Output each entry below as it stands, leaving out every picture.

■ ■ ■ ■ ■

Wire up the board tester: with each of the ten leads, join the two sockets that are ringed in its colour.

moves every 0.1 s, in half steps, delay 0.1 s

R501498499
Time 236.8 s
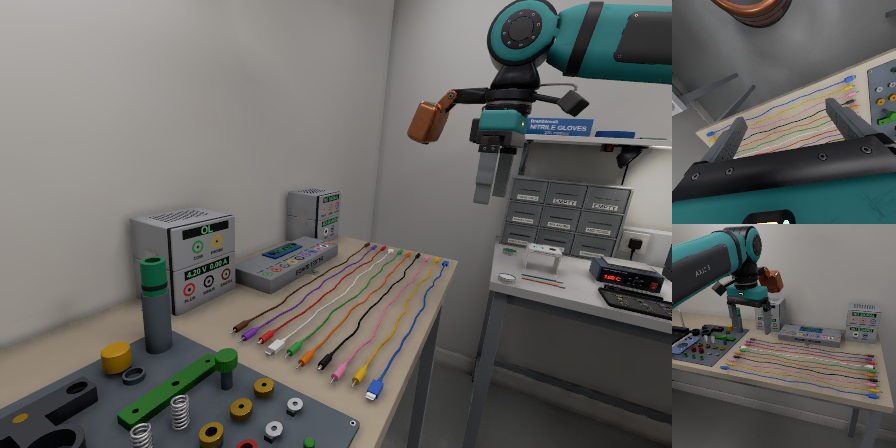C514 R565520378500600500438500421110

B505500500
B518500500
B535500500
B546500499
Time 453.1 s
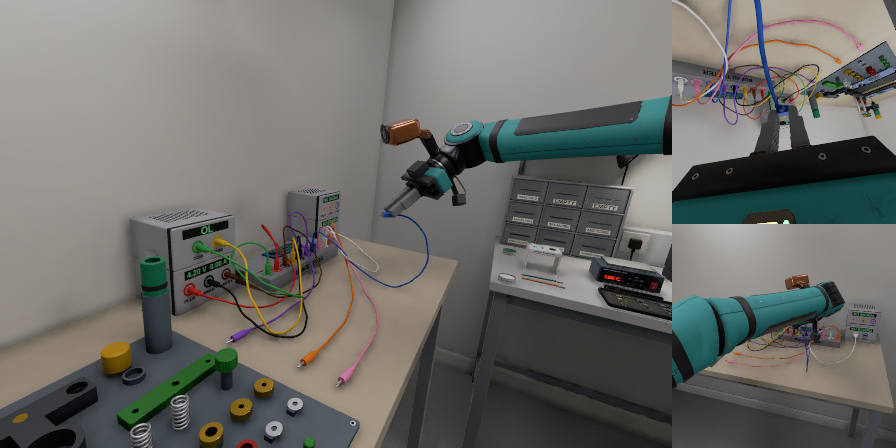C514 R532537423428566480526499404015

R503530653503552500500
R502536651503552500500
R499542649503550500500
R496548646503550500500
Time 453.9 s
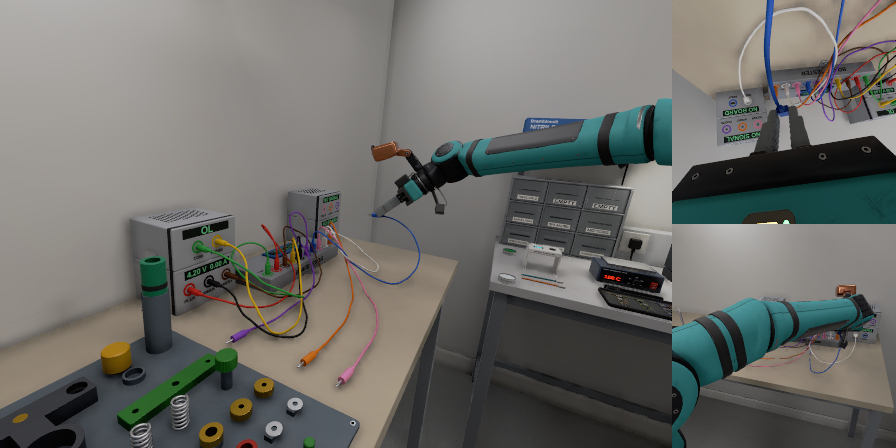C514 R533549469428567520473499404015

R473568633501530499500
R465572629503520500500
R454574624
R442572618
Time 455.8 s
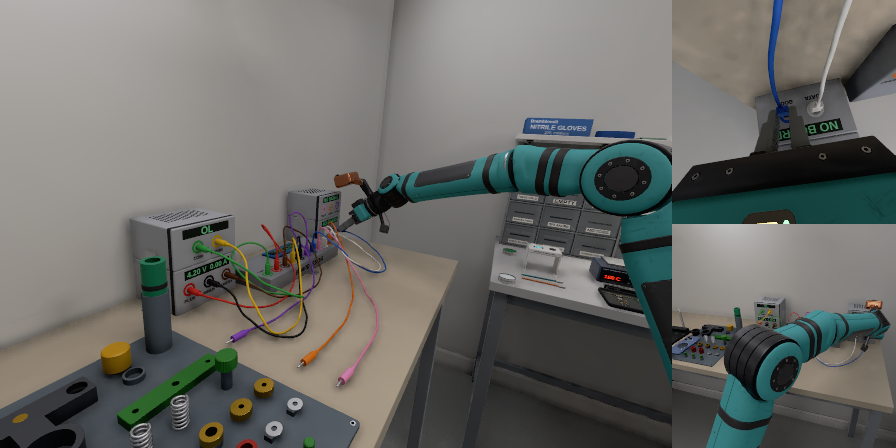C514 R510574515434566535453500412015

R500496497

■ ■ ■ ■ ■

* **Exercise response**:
Wire up the board tester: with each of the ten leads, join the two sockets that are ringed in its colour.

moves every 0.1 s, in half steps, delay 0.1 s

R501498499
Time 236.8 s
C514 R565520378500600500438500421110

B505500500
B518500500
B535500500
B546500499
Time 453.1 s
C514 R532537423428566480526499404015

R503530653503552500500
R502536651503552500500
R499542649503550500500
R496548646503550500500
Time 453.9 s
C514 R533549469428567520473499404015

R473568633501530499500
R465572629503520500500
R454574624
R442572618
Time 455.8 s
C514 R510574515434566535453500412015

R500496497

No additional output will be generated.